U4ia Mods

Writing about Netscape 1.0 yesterday got me thinking about pre-Web computer fun. Set the wayback machine for 1991…

Although university students might have been able to access the Internet at the time, the only online experience most people had was on computer Bulletin Board Systems (BBS). For those without the BBS experience, it’s a bit hard to describe just what it was like. On the Web it is so easy to jump from site to site. For each BBS you would normally need to dial up and connect to each system. Depending on the system, you’d often find message boards, files to download, and sometimes games to play. You could also talk in real-time with other connected users. On a small BBS that would likely be just the SysOp.

I still remember the day I found music online. I’d powered up my trusty 386 PC and 2400 baud modem. I connected to a Lexington BBS and looked through the new files. The description of one surprised me, it said it could play multipart music through a PC speaker (at the time—like many PCs—I didn’t have a sound card).

I believe the program was called ModPlay and I was very impressed that it did was it said. My PC speaker, formerly home to simple beeps, burst forth with stunning four-part sound. Amazing! Apparently the PC processor was finally powerful enough and fast enough that it could process digital music and drive the speaker. I later found a PC speaker driver for Windows 3.1 that could do the same magic with WAV files (by maxing out the CPU.)

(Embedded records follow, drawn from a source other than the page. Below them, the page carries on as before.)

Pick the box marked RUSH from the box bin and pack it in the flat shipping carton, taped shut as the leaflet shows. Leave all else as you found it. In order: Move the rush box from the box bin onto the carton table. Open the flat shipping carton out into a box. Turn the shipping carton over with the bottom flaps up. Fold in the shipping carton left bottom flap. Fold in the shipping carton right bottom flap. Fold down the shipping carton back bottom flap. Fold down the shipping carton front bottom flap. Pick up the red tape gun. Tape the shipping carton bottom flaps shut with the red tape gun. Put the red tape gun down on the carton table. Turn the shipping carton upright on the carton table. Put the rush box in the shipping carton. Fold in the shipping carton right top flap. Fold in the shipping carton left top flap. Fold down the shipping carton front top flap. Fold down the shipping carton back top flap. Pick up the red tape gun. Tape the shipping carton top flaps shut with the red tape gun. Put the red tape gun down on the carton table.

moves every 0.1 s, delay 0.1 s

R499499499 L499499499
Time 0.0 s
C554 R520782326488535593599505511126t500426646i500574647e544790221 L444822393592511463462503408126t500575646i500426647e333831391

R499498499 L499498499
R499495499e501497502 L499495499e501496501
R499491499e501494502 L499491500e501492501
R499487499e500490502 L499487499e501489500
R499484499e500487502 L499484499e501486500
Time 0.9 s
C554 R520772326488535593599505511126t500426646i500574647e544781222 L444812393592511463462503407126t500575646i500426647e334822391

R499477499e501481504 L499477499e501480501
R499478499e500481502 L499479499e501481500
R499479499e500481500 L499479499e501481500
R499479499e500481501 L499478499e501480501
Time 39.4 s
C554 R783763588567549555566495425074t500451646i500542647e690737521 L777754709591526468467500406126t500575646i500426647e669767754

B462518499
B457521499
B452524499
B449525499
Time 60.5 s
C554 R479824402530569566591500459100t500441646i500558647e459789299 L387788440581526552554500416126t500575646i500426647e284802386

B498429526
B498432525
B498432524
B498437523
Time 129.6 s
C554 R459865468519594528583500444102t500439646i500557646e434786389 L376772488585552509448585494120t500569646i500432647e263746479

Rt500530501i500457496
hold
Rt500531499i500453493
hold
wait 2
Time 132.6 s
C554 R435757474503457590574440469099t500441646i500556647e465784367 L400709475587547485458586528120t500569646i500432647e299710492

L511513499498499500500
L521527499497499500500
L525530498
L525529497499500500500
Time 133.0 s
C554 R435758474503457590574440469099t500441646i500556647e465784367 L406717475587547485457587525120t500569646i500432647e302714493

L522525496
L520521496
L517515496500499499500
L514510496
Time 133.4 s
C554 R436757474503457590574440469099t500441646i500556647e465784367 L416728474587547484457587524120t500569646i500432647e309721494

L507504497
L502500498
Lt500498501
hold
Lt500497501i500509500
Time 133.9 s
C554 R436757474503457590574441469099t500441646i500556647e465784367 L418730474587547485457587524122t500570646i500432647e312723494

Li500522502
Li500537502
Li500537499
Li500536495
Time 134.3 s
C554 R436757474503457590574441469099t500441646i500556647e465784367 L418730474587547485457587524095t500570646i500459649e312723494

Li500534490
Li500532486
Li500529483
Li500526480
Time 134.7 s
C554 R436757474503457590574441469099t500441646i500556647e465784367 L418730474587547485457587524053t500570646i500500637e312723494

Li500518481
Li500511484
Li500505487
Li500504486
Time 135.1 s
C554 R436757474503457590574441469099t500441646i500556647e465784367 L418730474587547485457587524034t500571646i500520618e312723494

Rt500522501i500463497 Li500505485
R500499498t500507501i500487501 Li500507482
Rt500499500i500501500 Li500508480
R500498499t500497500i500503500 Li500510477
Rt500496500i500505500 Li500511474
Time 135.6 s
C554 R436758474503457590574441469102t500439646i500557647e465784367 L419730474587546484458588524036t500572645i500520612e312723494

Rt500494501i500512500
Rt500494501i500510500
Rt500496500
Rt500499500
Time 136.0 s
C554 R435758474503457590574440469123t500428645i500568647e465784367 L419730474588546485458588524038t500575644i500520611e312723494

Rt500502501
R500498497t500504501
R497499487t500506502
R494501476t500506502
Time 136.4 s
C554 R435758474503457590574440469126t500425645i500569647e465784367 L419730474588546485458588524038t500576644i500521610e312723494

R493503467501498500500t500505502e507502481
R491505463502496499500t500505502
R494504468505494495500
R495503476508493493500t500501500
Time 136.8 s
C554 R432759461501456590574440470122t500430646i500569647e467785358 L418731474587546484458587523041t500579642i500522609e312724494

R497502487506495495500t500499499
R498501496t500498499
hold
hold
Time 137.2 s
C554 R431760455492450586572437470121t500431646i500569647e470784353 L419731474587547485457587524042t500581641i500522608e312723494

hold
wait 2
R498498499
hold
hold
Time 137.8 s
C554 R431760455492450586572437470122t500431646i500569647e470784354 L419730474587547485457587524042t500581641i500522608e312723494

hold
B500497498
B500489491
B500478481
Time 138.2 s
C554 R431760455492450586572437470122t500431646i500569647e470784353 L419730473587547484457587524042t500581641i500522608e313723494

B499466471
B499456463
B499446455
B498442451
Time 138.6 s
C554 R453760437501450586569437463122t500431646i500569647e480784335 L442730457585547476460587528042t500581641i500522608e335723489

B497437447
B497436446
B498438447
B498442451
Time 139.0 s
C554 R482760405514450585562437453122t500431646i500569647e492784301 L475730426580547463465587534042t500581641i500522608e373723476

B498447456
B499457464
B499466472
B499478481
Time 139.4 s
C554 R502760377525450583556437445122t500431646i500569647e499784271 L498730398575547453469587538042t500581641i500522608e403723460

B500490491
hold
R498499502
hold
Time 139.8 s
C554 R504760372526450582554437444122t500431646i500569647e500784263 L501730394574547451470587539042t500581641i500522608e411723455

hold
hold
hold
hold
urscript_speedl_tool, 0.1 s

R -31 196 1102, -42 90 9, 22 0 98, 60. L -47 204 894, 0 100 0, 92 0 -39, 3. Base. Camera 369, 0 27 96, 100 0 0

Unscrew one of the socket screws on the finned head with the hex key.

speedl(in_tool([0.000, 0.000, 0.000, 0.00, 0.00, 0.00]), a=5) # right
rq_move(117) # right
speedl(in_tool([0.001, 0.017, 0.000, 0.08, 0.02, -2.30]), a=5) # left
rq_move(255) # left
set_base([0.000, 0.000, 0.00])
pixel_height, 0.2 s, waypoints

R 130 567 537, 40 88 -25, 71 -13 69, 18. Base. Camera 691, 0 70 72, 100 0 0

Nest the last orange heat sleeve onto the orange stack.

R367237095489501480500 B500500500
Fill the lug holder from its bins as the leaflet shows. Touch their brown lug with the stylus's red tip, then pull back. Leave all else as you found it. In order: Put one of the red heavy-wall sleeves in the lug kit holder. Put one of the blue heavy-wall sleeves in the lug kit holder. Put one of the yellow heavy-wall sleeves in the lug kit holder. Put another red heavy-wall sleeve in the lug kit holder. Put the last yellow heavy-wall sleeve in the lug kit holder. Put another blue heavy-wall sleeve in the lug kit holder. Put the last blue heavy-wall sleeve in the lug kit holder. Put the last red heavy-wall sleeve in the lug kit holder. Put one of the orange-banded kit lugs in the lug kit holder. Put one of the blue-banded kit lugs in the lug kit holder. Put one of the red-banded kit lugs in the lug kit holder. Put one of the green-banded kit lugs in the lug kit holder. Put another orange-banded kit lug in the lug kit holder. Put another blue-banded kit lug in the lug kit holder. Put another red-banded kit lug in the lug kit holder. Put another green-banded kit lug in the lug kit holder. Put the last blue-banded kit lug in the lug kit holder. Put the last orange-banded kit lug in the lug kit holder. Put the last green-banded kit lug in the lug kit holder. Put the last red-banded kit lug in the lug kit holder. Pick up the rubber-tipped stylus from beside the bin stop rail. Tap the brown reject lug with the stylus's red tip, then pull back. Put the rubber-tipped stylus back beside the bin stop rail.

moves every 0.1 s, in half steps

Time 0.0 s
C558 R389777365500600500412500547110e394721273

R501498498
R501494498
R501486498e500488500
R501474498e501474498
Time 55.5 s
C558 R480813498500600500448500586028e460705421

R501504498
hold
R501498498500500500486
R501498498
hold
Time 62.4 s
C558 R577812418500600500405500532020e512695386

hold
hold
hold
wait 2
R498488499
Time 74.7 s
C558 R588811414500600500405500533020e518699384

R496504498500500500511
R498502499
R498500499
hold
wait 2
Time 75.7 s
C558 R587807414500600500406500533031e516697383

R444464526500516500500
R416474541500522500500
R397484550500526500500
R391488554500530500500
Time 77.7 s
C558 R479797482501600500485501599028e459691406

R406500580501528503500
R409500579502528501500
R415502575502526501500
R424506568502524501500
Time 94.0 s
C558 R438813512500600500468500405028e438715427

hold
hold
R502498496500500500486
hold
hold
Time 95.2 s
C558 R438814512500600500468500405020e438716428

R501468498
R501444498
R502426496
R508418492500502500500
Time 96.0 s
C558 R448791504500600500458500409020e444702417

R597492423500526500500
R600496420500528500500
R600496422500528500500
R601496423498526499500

The ModPlay program was an impressive feat and it lead me to search for additional MOD files. MOD files originated with the Commodore Amiga SoundTracker program. They contain digital samples and describe how to play them back. Each sample, or instrument, can be played back at a specified pitch and distortion on one of four channels.

The novelty of playing real music on my PC got me to try various MOD files. The most impressive were created by Jim Young, who went by the name U4ia. Sometime last year I got thinking about those MODs and set out to find them again. Here’s all of the U4ia MODs. I’ve grateful that U4ia freely gave away all this music. Surprisingly, WinAmp can play MOD files and they unsurprisingly sound far better than they did through my crummy PC speaker. Cool! I believe my favorite is “i’ll be waiting 4 u” (waiting.mod), although I enjoy many others, like “teddy bear boogie” and “this heart beats 4u”. Check them out. Perhaps you’ll become a fan of U4ia, too.

Living on Netscape Time

With recent development schedules and the many projects I’m trying to do outside work, I feel like I’m once again living on Netscape Time. It’s at once exhilarating and exhausting. One wonders whether Netscape would still be around as a dominate force if it had kept up its frantic release cycle. I remember those early years of the Web and the ever-present excitement during the Browser Wars. Mozilla generates similar enthusiasm and executes nearly as quickly, but has a huge installed base to challenge.

Early Netscape developers used the phrase “We’re Doomed!” as a way to get beyond the paralyzing enormity of their tasks. (Jamie Zawinski’s diary entries from the Netscape dorm during the development of 1.0 provide color commentary for the use of the phrase.) If you hear me saying “We’re Doomed!” it means I’m afraid there’s no possible way we can:

  1. Get done on time.
  2. Get done with acceptable quality.

And yet we’re going to do it anyway and get it done well. I hope. That probably sounds insane to those of you who have never done software development.


Put another way, like many webloggers, I have NADD.